Burgard J P, Krause J, Münnich R
Department of Economic and Social Statistics, Trier University, Trier, Germany.
J Appl Stat. 2020 May 14;48(9):1659-1674. doi: 10.1080/02664763.2020.1765323. eCollection 2021.
Hypertension is a highly prevalent cardiovascular disease. It marks a considerable cost factor to many national health systems. Despite its prevalence, regional disease distributions are often unknown and must be estimated from survey data. However, health surveys frequently lack in regional observations due to limited resources. Obtained prevalence estimates suffer from unacceptably large sampling variances and are not reliable. Small area estimation solves this problem by linking auxiliary data from multiple regions in suitable regression models. Typically, either unit- or area-level observations are considered for this purpose. But with respect to hypertension, both levels should be used. Hypertension has characteristic comorbidities and is strongly related to lifestyle features, which are unit-level information. It is also correlated with socioeconomic indicators that are usually measured on the area-level. But the level combination is challenging as it requires multi-level model parameter estimation from small samples. We use a multi-level small area model with level-specific penalization to overcome this issue. Model parameter estimation is performed via stochastic coordinate gradient descent. A jackknife estimator of the mean squared error is presented. The methodology is applied to combine health survey data and administrative records to estimate regional hypertension prevalence in Germany.
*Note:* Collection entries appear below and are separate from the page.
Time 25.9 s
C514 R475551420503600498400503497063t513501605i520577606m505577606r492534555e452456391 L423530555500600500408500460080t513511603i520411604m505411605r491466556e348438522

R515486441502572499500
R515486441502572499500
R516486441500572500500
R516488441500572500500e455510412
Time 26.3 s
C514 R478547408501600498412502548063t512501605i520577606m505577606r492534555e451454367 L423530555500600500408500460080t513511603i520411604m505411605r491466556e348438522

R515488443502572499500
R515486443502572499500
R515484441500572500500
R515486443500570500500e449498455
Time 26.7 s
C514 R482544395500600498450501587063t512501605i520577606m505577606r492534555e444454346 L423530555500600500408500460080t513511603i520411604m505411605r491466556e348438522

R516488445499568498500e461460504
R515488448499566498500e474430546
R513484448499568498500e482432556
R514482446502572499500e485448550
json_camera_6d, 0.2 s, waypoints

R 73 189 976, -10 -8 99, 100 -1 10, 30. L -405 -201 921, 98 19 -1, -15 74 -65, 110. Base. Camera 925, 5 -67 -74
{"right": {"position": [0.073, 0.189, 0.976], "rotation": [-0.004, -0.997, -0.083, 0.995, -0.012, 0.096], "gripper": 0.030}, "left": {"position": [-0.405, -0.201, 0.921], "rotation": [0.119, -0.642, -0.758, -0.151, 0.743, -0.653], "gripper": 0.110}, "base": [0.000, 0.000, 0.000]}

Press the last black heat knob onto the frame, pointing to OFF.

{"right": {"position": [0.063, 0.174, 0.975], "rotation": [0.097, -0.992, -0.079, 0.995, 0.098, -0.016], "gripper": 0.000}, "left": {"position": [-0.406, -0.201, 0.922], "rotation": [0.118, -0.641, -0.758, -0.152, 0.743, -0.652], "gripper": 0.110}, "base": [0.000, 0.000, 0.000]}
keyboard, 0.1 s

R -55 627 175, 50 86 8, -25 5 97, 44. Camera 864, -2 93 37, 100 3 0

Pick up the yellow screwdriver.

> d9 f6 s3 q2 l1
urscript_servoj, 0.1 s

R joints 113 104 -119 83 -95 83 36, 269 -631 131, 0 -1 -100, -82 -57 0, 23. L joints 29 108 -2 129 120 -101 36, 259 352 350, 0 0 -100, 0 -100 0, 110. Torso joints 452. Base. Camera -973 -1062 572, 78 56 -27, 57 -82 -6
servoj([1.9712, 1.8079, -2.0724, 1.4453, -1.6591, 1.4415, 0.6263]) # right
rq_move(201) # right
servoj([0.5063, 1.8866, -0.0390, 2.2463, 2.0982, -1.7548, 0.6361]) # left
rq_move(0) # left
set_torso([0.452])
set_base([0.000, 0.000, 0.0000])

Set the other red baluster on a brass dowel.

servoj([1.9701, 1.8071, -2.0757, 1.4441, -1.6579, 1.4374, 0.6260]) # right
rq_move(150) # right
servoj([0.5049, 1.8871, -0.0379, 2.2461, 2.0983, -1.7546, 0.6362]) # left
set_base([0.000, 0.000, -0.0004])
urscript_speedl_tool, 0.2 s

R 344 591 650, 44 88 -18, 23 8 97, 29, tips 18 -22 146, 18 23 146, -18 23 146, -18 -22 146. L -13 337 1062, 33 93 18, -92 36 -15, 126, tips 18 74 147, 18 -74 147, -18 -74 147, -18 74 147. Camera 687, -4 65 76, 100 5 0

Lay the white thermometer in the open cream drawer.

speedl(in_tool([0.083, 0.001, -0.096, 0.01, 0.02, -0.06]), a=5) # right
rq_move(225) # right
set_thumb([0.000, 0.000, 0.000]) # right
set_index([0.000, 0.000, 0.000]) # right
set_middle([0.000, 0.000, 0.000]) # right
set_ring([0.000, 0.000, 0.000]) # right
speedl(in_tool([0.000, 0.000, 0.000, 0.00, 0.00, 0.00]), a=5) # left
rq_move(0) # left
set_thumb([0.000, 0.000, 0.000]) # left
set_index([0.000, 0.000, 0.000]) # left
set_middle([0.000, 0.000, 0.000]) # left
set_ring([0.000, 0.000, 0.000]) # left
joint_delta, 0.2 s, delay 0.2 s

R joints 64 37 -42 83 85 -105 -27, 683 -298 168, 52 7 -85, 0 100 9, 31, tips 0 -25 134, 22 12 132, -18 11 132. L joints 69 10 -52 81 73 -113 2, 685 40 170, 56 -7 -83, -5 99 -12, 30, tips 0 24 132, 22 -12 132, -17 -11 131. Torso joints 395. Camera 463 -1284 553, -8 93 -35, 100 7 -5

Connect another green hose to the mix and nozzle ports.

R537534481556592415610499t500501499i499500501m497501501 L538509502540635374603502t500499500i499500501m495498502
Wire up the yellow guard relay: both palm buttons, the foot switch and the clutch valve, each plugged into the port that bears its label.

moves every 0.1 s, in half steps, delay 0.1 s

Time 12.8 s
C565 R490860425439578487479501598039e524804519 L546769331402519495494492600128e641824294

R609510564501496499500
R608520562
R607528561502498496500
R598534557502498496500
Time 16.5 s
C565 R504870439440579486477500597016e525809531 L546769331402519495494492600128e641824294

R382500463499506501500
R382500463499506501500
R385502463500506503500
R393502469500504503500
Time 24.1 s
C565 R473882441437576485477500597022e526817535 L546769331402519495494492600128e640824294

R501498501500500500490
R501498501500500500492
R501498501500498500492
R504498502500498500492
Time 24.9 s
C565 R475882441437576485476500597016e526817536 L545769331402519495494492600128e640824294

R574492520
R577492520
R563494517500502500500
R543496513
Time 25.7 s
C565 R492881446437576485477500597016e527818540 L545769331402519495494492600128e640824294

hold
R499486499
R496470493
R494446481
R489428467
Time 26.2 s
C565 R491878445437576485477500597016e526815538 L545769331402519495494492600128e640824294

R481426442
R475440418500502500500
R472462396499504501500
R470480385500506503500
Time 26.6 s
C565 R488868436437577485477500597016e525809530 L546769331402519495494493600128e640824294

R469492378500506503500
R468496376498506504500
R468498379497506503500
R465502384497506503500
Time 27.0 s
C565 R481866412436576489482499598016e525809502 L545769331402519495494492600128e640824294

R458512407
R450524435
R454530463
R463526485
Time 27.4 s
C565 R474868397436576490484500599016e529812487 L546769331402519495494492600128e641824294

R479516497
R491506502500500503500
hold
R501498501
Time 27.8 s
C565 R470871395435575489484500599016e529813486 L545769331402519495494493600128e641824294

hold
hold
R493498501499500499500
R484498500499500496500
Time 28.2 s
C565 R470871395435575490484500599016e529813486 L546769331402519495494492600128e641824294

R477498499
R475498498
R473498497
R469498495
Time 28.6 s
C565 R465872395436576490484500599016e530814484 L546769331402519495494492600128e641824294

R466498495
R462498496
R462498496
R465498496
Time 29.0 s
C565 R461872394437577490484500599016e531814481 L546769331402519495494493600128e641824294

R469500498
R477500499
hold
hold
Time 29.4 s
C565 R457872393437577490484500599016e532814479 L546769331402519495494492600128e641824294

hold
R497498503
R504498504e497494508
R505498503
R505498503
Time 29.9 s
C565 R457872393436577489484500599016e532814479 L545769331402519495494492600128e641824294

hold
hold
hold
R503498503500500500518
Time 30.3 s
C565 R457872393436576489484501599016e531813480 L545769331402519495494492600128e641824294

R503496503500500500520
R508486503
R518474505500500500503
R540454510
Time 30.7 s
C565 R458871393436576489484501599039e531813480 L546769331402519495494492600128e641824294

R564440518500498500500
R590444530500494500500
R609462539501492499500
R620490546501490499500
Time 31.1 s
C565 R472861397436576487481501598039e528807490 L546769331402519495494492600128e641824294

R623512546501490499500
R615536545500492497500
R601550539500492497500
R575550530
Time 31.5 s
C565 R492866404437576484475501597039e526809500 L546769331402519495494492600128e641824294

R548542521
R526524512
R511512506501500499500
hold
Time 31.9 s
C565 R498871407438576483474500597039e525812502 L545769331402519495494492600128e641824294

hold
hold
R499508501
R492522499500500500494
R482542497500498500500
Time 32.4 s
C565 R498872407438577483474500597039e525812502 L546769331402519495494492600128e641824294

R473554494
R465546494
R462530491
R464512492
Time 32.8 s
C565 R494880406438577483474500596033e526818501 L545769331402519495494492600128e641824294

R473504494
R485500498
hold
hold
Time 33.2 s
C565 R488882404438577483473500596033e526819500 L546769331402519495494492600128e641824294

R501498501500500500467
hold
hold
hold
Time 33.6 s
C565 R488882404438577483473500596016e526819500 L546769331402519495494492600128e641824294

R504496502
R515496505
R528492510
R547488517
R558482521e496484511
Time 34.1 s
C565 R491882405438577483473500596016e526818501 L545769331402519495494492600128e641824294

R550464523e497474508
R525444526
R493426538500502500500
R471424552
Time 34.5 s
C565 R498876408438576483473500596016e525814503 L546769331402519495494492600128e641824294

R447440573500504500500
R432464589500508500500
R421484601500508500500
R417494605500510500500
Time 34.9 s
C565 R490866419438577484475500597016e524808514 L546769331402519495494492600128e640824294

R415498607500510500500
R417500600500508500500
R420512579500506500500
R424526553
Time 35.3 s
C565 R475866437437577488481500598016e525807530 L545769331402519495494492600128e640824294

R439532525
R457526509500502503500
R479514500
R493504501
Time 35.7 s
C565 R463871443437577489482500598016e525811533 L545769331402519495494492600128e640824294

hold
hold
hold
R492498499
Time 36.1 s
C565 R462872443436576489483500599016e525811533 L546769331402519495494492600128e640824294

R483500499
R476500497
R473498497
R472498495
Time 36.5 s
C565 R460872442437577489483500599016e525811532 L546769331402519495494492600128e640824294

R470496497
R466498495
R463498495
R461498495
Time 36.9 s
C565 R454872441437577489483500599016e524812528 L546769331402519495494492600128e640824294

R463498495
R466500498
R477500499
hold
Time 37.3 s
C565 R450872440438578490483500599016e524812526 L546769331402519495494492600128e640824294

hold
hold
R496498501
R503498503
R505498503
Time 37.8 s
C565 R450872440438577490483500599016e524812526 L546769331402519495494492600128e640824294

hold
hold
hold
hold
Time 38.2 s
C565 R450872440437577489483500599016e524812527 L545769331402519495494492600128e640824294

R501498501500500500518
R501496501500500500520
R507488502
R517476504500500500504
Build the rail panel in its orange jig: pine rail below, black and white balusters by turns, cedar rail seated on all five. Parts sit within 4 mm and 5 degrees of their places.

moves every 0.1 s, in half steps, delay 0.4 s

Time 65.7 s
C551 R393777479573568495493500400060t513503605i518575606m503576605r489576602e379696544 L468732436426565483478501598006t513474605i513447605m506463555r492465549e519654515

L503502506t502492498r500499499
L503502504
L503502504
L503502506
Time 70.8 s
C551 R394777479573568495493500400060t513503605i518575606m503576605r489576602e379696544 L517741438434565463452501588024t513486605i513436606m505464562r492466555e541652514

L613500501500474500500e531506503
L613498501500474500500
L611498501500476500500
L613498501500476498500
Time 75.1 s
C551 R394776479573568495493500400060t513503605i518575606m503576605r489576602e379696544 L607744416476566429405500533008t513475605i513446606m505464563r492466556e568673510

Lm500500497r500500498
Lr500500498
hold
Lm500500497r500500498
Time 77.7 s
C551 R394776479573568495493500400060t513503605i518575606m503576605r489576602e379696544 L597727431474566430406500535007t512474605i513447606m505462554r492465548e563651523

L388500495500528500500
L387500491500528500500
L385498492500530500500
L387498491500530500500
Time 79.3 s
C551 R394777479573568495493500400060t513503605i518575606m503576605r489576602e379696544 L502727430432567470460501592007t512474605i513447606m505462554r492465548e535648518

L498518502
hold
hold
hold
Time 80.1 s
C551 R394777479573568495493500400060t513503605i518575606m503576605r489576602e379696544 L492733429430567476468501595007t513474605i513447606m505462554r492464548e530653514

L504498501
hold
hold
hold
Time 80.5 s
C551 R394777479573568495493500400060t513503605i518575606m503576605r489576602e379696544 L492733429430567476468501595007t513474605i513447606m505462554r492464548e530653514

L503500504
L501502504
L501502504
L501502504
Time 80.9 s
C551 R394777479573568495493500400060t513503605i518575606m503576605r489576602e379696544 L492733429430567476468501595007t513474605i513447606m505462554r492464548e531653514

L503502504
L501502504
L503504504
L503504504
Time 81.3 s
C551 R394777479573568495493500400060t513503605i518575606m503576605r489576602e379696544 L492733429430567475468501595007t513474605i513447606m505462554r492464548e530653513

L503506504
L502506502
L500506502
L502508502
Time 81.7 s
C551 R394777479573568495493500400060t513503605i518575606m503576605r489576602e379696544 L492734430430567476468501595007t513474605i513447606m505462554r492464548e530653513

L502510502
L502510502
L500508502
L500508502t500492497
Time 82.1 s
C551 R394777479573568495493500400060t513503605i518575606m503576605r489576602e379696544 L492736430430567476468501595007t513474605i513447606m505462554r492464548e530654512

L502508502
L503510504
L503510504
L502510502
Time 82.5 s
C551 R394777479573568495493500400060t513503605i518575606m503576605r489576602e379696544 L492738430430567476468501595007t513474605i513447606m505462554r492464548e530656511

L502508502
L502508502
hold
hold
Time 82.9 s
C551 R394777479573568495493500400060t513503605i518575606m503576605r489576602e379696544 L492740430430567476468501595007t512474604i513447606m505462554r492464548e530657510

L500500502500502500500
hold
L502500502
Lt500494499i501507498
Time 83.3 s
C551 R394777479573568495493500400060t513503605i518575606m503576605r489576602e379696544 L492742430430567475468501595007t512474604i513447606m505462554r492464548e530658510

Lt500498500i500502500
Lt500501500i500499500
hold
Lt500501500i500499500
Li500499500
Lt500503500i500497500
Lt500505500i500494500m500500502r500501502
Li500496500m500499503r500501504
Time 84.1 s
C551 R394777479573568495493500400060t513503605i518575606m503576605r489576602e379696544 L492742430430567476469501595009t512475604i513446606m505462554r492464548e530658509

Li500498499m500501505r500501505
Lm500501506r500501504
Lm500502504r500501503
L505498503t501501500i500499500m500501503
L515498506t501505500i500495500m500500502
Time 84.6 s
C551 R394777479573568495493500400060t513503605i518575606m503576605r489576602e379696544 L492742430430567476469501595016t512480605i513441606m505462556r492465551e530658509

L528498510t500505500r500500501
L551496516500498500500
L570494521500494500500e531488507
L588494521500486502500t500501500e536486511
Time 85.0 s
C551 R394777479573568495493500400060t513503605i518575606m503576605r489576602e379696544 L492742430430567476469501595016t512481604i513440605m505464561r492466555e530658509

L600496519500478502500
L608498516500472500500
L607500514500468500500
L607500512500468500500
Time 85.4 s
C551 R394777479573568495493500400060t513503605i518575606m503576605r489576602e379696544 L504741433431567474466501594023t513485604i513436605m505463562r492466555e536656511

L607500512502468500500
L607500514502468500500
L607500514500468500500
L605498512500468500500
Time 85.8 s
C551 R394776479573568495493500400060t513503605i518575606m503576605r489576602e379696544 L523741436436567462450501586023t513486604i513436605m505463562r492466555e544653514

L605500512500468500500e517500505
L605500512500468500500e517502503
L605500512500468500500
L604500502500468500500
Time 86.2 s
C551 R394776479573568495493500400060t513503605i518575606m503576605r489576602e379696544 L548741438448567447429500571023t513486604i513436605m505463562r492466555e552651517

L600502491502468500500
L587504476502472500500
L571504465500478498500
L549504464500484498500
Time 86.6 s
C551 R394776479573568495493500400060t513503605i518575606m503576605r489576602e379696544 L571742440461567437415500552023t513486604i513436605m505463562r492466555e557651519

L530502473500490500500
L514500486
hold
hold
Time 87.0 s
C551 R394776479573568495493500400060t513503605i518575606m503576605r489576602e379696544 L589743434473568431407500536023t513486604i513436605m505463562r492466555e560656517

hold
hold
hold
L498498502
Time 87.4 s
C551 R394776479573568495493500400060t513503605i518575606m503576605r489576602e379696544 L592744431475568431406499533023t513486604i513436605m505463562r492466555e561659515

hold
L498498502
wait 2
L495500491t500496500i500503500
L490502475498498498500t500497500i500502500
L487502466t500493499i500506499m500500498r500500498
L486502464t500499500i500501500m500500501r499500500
高血压是一种高度流行的心血管疾病。它是许多国家卫生系统的一个重要成本因素。尽管其患病率很高,但区域疾病分布往往未知,必须从调查数据中进行估计。然而,由于资源有限,健康调查经常缺乏区域观测数据。所获得的患病率估计值存在不可接受的大抽样方差,不可靠。小区域估计通过在合适的回归模型中链接来自多个区域的辅助数据来解决这个问题。通常,为此目的会考虑单位或区域层面的观测数据。但对于高血压而言,两个层面的数据都应使用。高血压具有特征性的合并症,并且与生活方式特征密切相关,这些都是单位层面的信息。它还与通常在区域层面测量的社会经济指标相关。但这种层面的组合具有挑战性,因为它需要从小样本中进行多层次模型参数估计。我们使用具有特定层面惩罚的多层次小区域模型来克服这个问题。模型参数估计通过随机坐标梯度下降进行。提出了均方误差的刀切估计量。该方法被应用于结合健康调查数据和行政记录来估计德国的区域高血压患病率。